People are still practicing urine therapy as part of their homeopathic treatment for any disease out there. What they forget is that urine contains byproducts our body rejects since they are not useful. Forcing these elements back into the body is strange to say the least. While most of the weird and dangerous ancient health practices stayed in the past where they belong, this one still thrives.
Electric Shock Therapy
Problems in bed? Zap your genitals! In the end of the 19th century people believed that electricity could give human bodies the energy they lack. So, when a man had a problem getting an erection, a doctor would recommend electric shock therapy. The weak body parts were supposed to be “shocked” back into life with the help of gently applied electrical currents.
In the middle of 19th century some physicians offered men special galvanic baths. A bathtub with electrodes attached was filled with water. Such treatment was supposed to work wonders in just six sessions. Other doctors offered local electric baths where just the sexual organs were submerged in water. Surprisingly enough, electric shock is still being experimented with nowadays as a cure for erection problems.

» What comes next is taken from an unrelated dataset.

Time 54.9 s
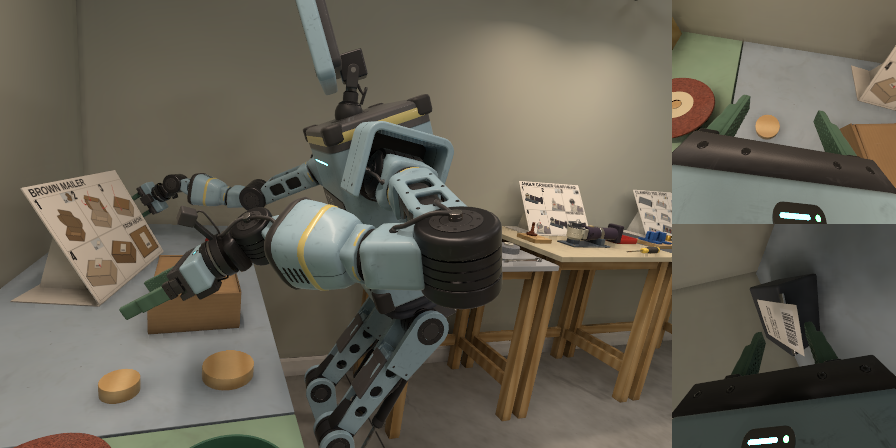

Another popular way to fight erectile dysfunction was to wear an electric belt specifically designed to send a shock wave to the genitals. Applying electrical currents directly to the sexual organs led to many unfortunate consequences and often had the opposite effect.
Tobacco Smoke Enema
Tobacco is bad for your health, right? Ancient doctors thought otherwise. As soon as tobacco became widely known in the western world, doctors proclaimed it to be a useful medicine and initiated another one of the weird and dangerous ancient health practices. To treat gut problems, smoke was blown into the patient’s rectum with an enema. Other sicknesses treated by tobacco smoke included headaches, coughs, colds, and chronic fatigue.
American Indians were the first ones to use tobacco smoke in an enema. Doctors also believed that by pushing the tobacco smoke into a person’s rectum they could heal respiratory problems. Tobacco smoke enemas were used to try to resuscitate victims of drowning. In the early 19th century these enemas were “successfully” used to treat symptoms of cholera. The jig was up in the middle of 19th century, though, when Benjamin Brodie proved that nicotine is poisonous and stops blood circulation in animals.
Hemorrhoids are a common problem many people experienced in the past and still do today. The patients from the old days would be very jealous of the medicine we have now because ancient doctors treated hemorrhoids with hot irons. At first a small incision was made to drain some “extra” blood, and then the wound was cauterized by applying a hot iron. Since there were no painkillers back then, it’s easy to imagine the terrible pain people had to endure to fight this common condition.
In ancient times doctors considered menstruation as a way to clear a woman’s body of evil things. They went further to theorize that bloodletting could help both men and women get rid of sicknesses. Bloodletting was a very common way to deal with all types of problems, from stomach flues to acne. You didn’t even have to call a doctor to do the procedure. It was done at your nearby barber shop. This was the most common weird and dangerous health practice that disappeared by the end of the 19th century.
Malaria for Syphilis
Malaria is a terrible disease that used to kill millions of people every year. People all over the world are trying to deal with the problem. In the early 19th century it turned out that one of the side effects malaria had was killing syphilis. Syphilis doesn’t sound as scary as malaria but it kills 100 percent of patients if it reaches the brain. The fever caused by malaria creates very high temperatures that kill the syphilis bacteria. So, if you were lucky enough to survive malaria, you’d be syphilis-free.